Ultra-light MXene aerogel/wood-derived porous carbon composites with wall-like “mortar/brick” structures for electromagnetic interference shielding

Abstract

Renewable porous biochar and 2D MXene have attracted significant attention in high-end electromagnetic interference (EMI) shielding fields, due to unique orderly structures and excellent electrical conductivity (σ) value. In this work, the wood-derived porous carbon (WPC) skeleton from natural wood was performed as a template. And excellent conductive and ultra-light 3D MXene aerogel was then constructed to prepare the MXene aerogel/WPC composites, based on highly ordered honeycomb cells inner WPC as a microreactor. Higher carbonization temperature is more conducive to the graphitization degree of natural wood.

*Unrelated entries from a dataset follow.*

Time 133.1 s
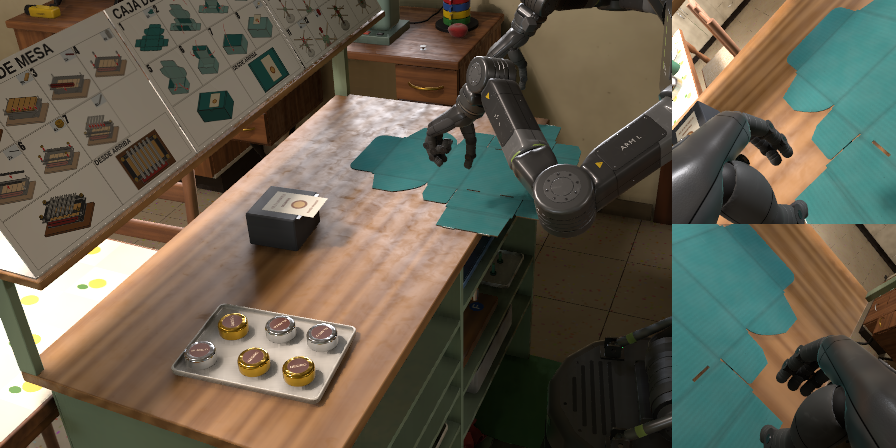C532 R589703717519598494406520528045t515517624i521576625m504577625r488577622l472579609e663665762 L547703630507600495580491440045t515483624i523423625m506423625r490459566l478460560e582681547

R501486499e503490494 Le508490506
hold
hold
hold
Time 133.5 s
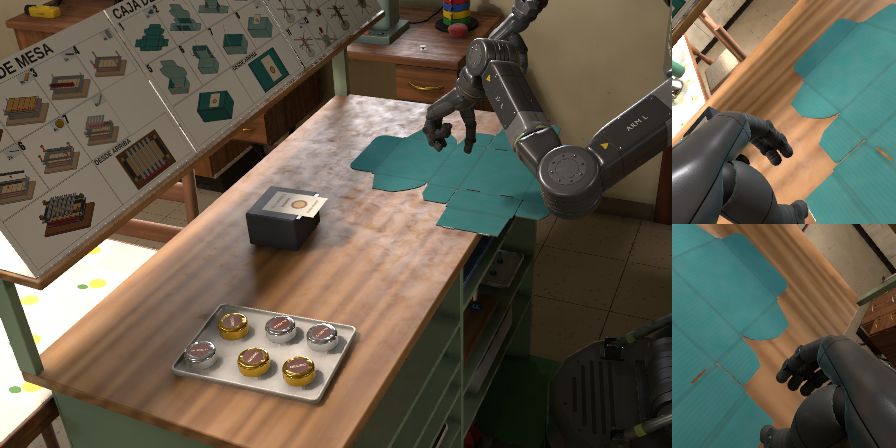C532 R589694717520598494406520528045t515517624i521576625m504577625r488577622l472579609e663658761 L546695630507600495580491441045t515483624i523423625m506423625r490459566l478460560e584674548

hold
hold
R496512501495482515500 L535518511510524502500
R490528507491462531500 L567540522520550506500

MXene aerogel/WPC composites achieve the optimal EMI SE value of up to 71.3 dB at density as low as 0.197 g/cm3. Such wall-like “mortar-brick” structures (WPC skeleton as “mortar” and MXene aerogel as “brick”) not only effectively solve the unstable structure problem of MXene aerogel networks, but also greatly prolong the transmission paths of the electromagnetic waves and dissipate the incident electromagnetic waves in the form of heat and electric energy, thereby exhibiting the superior EMI shielding performance. In addition, MXene aerogel/WPC composites also exhibit good anisotropic compressive strength, excellent thermal insulation and flame retardant properties. Such ultra-light, green and efficient multi-functional bio-carbon-based composites have great application potential in the high-end EMI shielding fields of aerospace and national defence industry, etc.